This article applies to CloudbreakTM and Cloudbreak FreestyleTM sequencing runs.
Achieving optimal sequencing results depends on accurate library quantification and appropriate loading concentrations. Several factors can affect quantification accuracy and ultimately influence run density—including the chosen quantification method, library size, adapter dimers, overamplification, and variability in lab techniques.
Quantification Before Sequencing
Multiple library quantification methods are available, and certain methods may be better suited to specific library preparations. Library QC should follow the library preparation manufacturer's recommendations. A general rule for linear libraries is to qPCR quant PCR-free libraries and Qubit quant PCR-plus libraries. Libraries should be sized using a Agilent TapeStation or similar device. Note: circular Adept libraries should be sized prior to circularization and quantified using qPCR.
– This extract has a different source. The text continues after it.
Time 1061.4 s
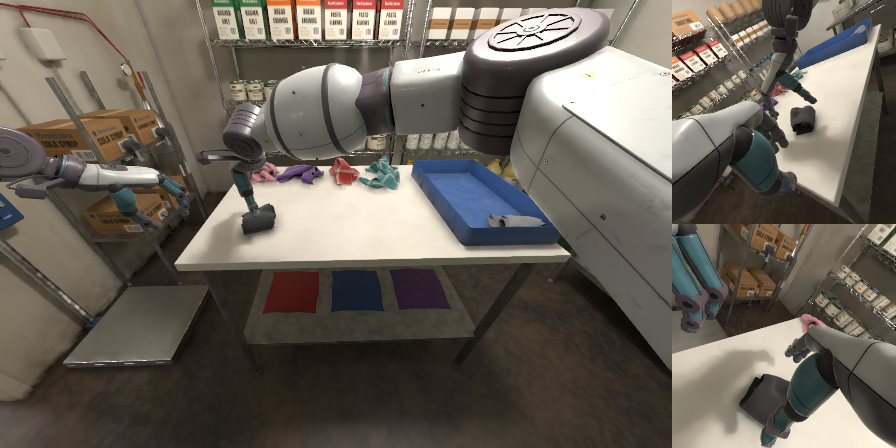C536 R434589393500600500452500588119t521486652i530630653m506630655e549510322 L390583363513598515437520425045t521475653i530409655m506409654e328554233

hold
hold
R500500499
Library overamplification may distort the library size estimate and result in under quantification via fluorometric methods. An overamplified library is shown in the trace in Figure 1A. Avoid using an excess of PCR cycles to prevent library overamplification.
Library quantification may also be negatively impacted by the presence of adapter dimers. Adapter dimers can adversely affect sequencing by forming polonies and generating sequencing reads that do not contain a library insert. Before a sequencing run, adapter dimer may be identified as a peak around 100-150bp in the library trace. If adapter dimer is suspected prior to sequencing, an additional bead cleanup can reduce it. In Figure 1B, the blue trace illustrates a library with adapter dimer and the orange trace illustrates an identical library where an additional cleanup was performed to remove adapter dimer.
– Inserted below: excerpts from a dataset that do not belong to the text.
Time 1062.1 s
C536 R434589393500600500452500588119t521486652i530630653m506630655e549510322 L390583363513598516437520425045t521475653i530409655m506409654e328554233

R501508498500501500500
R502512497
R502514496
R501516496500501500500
Troubleshooting After Sequencing
If a sequencing run results in a lower density than expected, first confirm the quantification of the library pool and that the recommended quantification method was used. Include a control library of known concentration if possible. Check for signs of adapter dimer or overamplification that could skew quantification results. If adapter dimer is suspected, it may also be identified after sequencing via “spikiness” in the base composition, especially in read 1 (Figure 1C). Spikes in base composition are not solely caused by adapter dimer, and knowledge of the expected base composition for the library is helpful to identify whether observed spikes are caused by adapter dimer.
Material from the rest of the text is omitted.